As overall people have become more educated in the Western world one would hope that they would see through something like this and see it for what it really is but alas this is not the case. As the use of the Internet has grown faster than any one expected it to the people have come to trust whatever they read. This is a dangerous trait that one day will be exposed but for now at least the news outlets have within their grasp a chance to shape the world to the views of their owners and if we were to find out who really owns the news outlets around the world we would probably find that the ownership is in the hands of a few people.

As I grow older and more cynical with age I can see a lot of what my old Nana used to say as holding a lot of water. Of course, some of what she said was utter tosh as she came from a different world that had different standards to how things are today but her underlaying philosophy holds true. Do not trust anything you cannot verify yourself.

Tuesday 1 July 2008

KC talk to us again.

As I mentioned a while ago KC are now talking to us again. The last meeting was last night during which most of what was spoken about can be revealed but some of it cannot.

What annoys me most about all of this is those who claim HWWNBN (He Who Will Not Be Named) and I are somehow getting something extra out of it. That is simply not true on any level. Sure, at the meeting last night it was disclosed that my partner in crime and I were to be added to some future unnamed beta program but that could end up causing us more headaches than anything else. But there are some out there that see this as some sort of plus thing. What they don't now is that we two being added to some beta program opens the doors for other users to be added at a later date. I was going to mention this during last nights argument but in the end I felt so pissed off with the whole lot that I never bothered to mention it. Not that they would of taken any notice. They would probably have twisted my words and made it sound like I was just saying it to take the heat out. Such things happen at a boring regularity in there. Such is life I suppose.
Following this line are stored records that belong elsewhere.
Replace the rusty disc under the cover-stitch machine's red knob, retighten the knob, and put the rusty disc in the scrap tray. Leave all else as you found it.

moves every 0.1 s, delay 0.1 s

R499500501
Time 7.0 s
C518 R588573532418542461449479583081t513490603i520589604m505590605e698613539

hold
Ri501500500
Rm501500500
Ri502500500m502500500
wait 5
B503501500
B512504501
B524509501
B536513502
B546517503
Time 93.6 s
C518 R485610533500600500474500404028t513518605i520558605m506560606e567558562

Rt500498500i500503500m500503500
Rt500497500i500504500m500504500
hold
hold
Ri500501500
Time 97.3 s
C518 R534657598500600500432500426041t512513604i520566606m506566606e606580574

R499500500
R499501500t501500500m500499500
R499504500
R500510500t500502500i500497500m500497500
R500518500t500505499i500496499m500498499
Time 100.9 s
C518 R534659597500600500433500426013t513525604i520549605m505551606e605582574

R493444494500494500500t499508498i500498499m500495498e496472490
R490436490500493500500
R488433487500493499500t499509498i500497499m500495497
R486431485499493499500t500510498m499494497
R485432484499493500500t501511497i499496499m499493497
There are times when we both think it just is not worth the effort to carry on doing these meetings. KC seem to enjoy sharing what they want to share and more importantly they are actively taking notice of us and implementing things we have brought up, for the benefit of everyone connected via Karoo, but the hassle we both get for doing it is sometimes just is not worth it.

They, KC, are listening to us. They are actively looking to sort out any issues raised via us. They are looking to improve their service offerings. They are listening and in some cases implementing things that we have brought up that will make things better for every user. None of this however seems to go down well with the closed group we belong to. No sir. A few are claiming we know nothing about what we talk about at these meetings. One even went to far as to infer that we get backhanders from KC. Sometimes I despair of the group I really do.